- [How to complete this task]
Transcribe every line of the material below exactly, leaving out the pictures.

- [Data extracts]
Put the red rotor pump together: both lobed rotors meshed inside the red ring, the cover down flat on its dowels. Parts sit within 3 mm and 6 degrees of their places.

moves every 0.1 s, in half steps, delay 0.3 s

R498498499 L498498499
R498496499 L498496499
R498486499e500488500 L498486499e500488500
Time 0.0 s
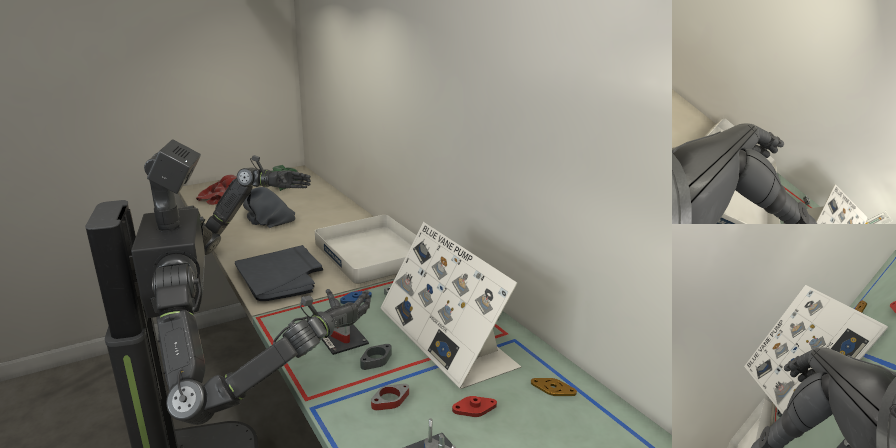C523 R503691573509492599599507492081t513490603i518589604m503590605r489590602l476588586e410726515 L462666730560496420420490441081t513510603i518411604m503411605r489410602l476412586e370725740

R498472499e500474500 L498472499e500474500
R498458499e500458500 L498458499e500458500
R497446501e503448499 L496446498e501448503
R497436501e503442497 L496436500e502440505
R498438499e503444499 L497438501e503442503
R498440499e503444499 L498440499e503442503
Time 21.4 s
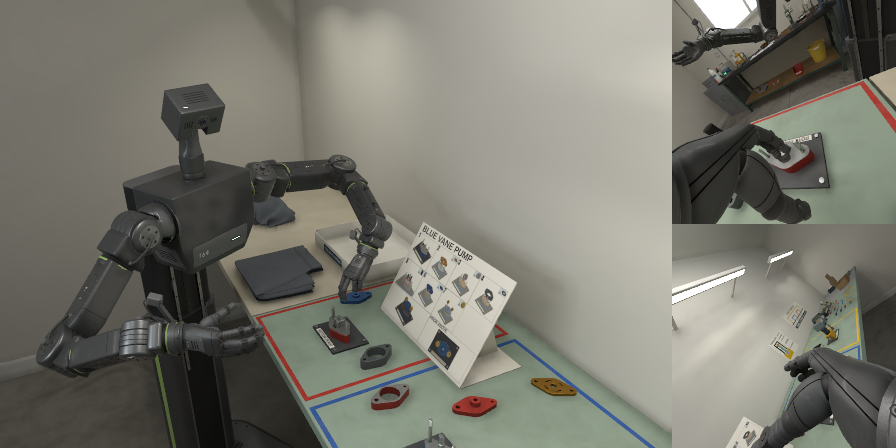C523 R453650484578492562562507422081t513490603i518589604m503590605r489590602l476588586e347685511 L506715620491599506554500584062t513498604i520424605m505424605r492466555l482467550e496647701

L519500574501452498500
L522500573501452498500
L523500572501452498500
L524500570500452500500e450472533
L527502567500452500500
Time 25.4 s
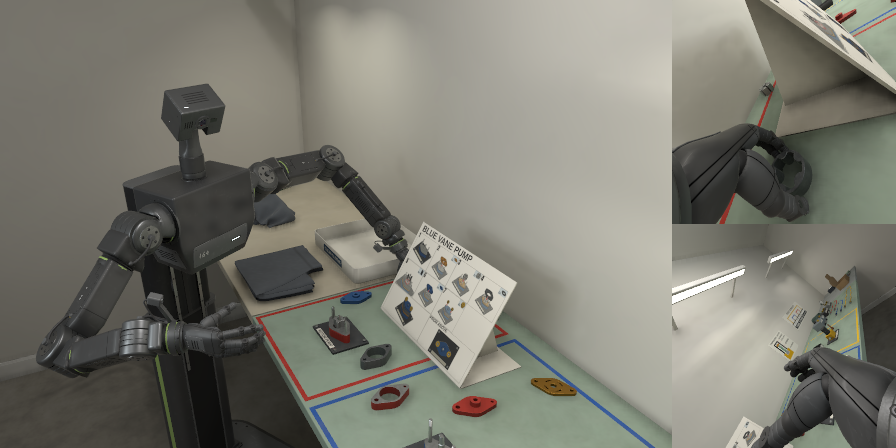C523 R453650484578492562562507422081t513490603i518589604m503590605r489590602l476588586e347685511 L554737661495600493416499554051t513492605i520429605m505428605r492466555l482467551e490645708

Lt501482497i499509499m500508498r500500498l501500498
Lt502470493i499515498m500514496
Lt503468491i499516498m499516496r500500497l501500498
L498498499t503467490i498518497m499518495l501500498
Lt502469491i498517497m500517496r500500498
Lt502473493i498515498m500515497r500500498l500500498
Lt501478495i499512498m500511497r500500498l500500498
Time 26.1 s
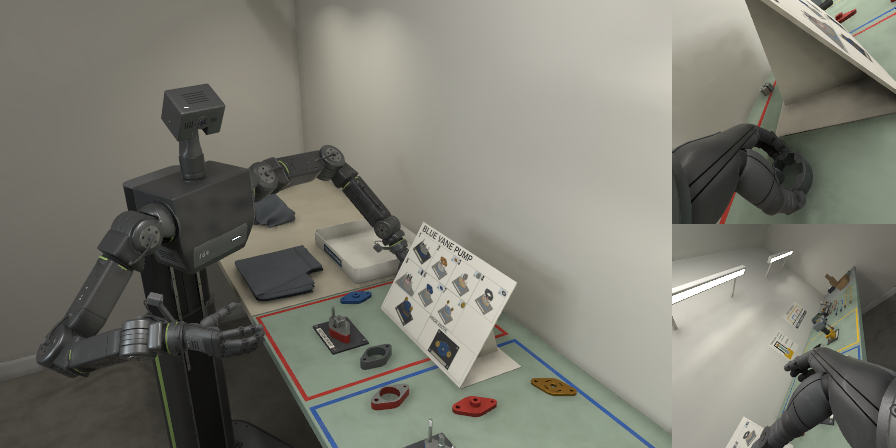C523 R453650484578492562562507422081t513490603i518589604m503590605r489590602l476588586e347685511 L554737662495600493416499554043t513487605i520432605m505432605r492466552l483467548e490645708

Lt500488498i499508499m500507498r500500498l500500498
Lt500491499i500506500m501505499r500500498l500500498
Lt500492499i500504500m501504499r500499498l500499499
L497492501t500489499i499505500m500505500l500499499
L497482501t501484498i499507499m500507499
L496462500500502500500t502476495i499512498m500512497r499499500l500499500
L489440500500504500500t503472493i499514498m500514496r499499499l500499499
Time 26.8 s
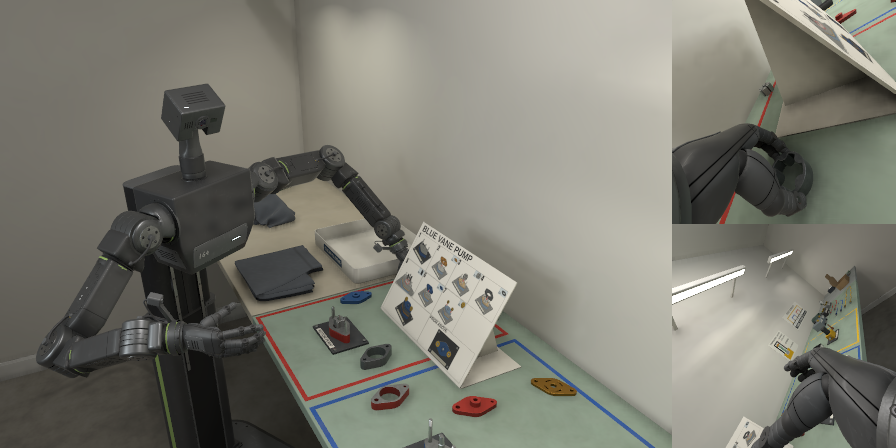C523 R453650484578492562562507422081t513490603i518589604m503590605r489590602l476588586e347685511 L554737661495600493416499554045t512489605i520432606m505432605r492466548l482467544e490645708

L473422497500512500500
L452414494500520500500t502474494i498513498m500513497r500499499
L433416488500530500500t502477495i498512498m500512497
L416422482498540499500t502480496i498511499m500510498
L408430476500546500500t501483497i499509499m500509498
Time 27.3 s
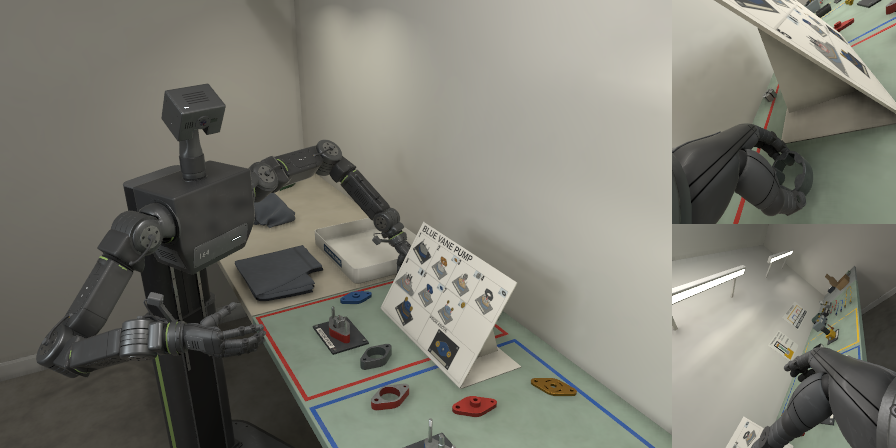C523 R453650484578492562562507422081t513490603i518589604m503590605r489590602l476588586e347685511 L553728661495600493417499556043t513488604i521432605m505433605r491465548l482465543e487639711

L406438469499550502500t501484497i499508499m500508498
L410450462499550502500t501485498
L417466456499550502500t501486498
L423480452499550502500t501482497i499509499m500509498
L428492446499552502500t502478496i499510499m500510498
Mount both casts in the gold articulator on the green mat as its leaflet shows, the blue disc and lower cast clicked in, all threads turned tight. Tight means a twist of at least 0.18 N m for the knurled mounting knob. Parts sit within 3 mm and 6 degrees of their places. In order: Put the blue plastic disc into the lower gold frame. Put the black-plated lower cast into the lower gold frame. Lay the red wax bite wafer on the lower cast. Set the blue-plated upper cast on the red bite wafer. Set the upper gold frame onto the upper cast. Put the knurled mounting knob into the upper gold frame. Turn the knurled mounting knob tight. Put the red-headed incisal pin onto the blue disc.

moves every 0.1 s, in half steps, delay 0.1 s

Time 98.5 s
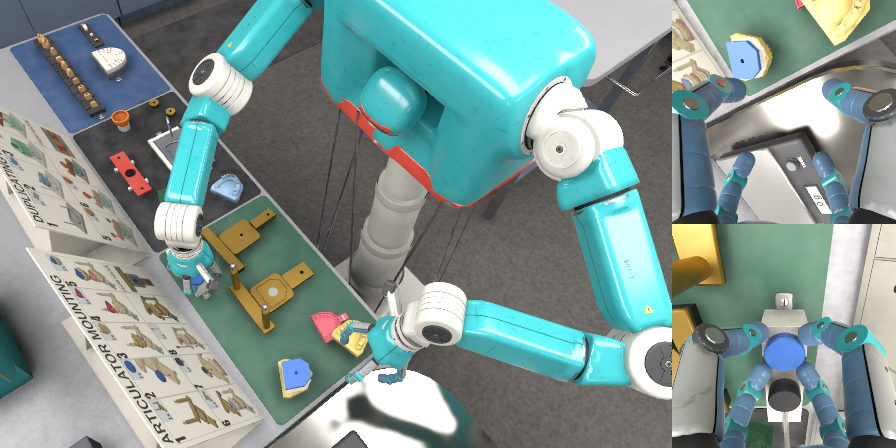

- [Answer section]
Put the red rotor pump together: both lobed rotors meshed inside the red ring, the cover down flat on its dowels. Parts sit within 3 mm and 6 degrees of their places.

moves every 0.1 s, in half steps, delay 0.3 s

R498498499 L498498499
R498496499 L498496499
R498486499e500488500 L498486499e500488500
Time 0.0 s
C523 R503691573509492599599507492081t513490603i518589604m503590605r489590602l476588586e410726515 L462666730560496420420490441081t513510603i518411604m503411605r489410602l476412586e370725740

R498472499e500474500 L498472499e500474500
R498458499e500458500 L498458499e500458500
R497446501e503448499 L496446498e501448503
R497436501e503442497 L496436500e502440505
R498438499e503444499 L497438501e503442503
R498440499e503444499 L498440499e503442503
Time 21.4 s
C523 R453650484578492562562507422081t513490603i518589604m503590605r489590602l476588586e347685511 L506715620491599506554500584062t513498604i520424605m505424605r492466555l482467550e496647701

L519500574501452498500
L522500573501452498500
L523500572501452498500
L524500570500452500500e450472533
L527502567500452500500
Time 25.4 s
C523 R453650484578492562562507422081t513490603i518589604m503590605r489590602l476588586e347685511 L554737661495600493416499554051t513492605i520429605m505428605r492466555l482467551e490645708

Lt501482497i499509499m500508498r500500498l501500498
Lt502470493i499515498m500514496
Lt503468491i499516498m499516496r500500497l501500498
L498498499t503467490i498518497m499518495l501500498
Lt502469491i498517497m500517496r500500498
Lt502473493i498515498m500515497r500500498l500500498
Lt501478495i499512498m500511497r500500498l500500498
Time 26.1 s
C523 R453650484578492562562507422081t513490603i518589604m503590605r489590602l476588586e347685511 L554737662495600493416499554043t513487605i520432605m505432605r492466552l483467548e490645708

Lt500488498i499508499m500507498r500500498l500500498
Lt500491499i500506500m501505499r500500498l500500498
Lt500492499i500504500m501504499r500499498l500499499
L497492501t500489499i499505500m500505500l500499499
L497482501t501484498i499507499m500507499
L496462500500502500500t502476495i499512498m500512497r499499500l500499500
L489440500500504500500t503472493i499514498m500514496r499499499l500499499
Time 26.8 s
C523 R453650484578492562562507422081t513490603i518589604m503590605r489590602l476588586e347685511 L554737661495600493416499554045t512489605i520432606m505432605r492466548l482467544e490645708

L473422497500512500500
L452414494500520500500t502474494i498513498m500513497r500499499
L433416488500530500500t502477495i498512498m500512497
L416422482498540499500t502480496i498511499m500510498
L408430476500546500500t501483497i499509499m500509498
Time 27.3 s
C523 R453650484578492562562507422081t513490603i518589604m503590605r489590602l476588586e347685511 L553728661495600493417499556043t513488604i521432605m505433605r491465548l482465543e487639711

L406438469499550502500t501484497i499508499m500508498
L410450462499550502500t501485498
L417466456499550502500t501486498
L423480452499550502500t501482497i499509499m500509498
L428492446499552502500t502478496i499510499m500510498
Mount both casts in the gold articulator on the green mat as its leaflet shows, the blue disc and lower cast clicked in, all threads turned tight. Tight means a twist of at least 0.18 N m for the knurled mounting knob. Parts sit within 3 mm and 6 degrees of their places. In order: Put the blue plastic disc into the lower gold frame. Put the black-plated lower cast into the lower gold frame. Lay the red wax bite wafer on the lower cast. Set the blue-plated upper cast on the red bite wafer. Set the upper gold frame onto the upper cast. Put the knurled mounting knob into the upper gold frame. Turn the knurled mounting knob tight. Put the red-headed incisal pin onto the blue disc.

moves every 0.1 s, in half steps, delay 0.1 s

Time 98.5 s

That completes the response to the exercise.